Suddenly she also saw the meaning of her side story about the climbers who are going to climb the mythical peak Eiger Nordwand in Switzerland. As a visiting professor in Bern, Josefine Klougart had become obsessed with the idea of ​​why people try to climb a concave mountainside which, in her eyes, “is only death”. When she read about a climber who explained that the sensation of falling lingered long after he had even completed the descent, the equation came together.

— I felt that this was the feeling with which the book should be written — a feeling of the presence of death which gives the other the greatest possible significance.

Danish star

It has been almost ten years since Josefine Klougart was introduced in Swedish as Denmark’s new literary star.

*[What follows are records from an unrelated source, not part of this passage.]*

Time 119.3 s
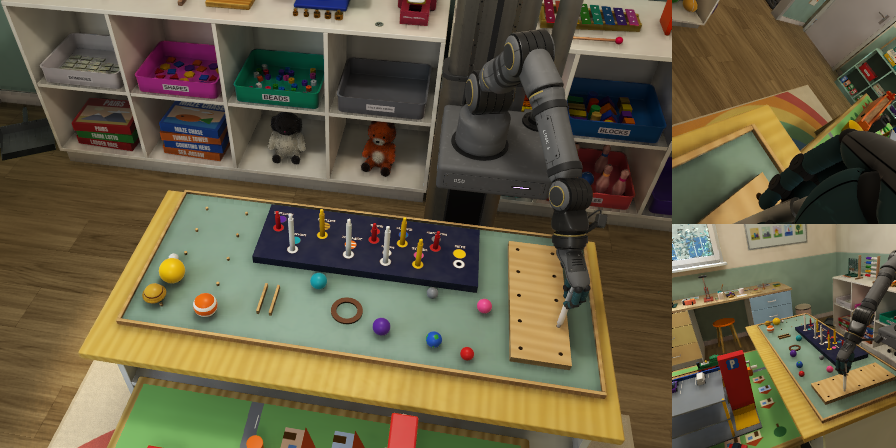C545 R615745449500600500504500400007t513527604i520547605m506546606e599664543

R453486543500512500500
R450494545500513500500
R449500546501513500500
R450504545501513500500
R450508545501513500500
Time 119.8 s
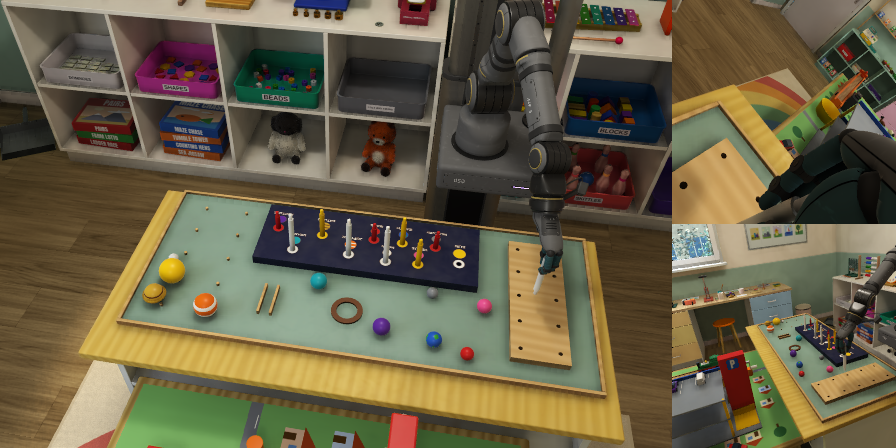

Three years earlier, her debut was nominated for the Nordic Council’s literature prize, which caused Danish critics to also comment on her appearance and age, in one headline she was compared to Bambi.

— – Fortunately, what some critics wrote then is unthinkable to write today, she states dryly.

In addition to being a writer, Josefine Klougart is an editor at the publishing house Gladiator, which she helped start and which also runs its own writing school.

Her seventh novel “All this you could get” has been described in her home country as her best so far. The frame is a family story of two generations and a depiction of a piecemeal magical childhood close to nature, not unlike Josefine Klougart’s own. The ambition has been to tell “with the greatest care about the different moments that make up a life”, she emphasizes.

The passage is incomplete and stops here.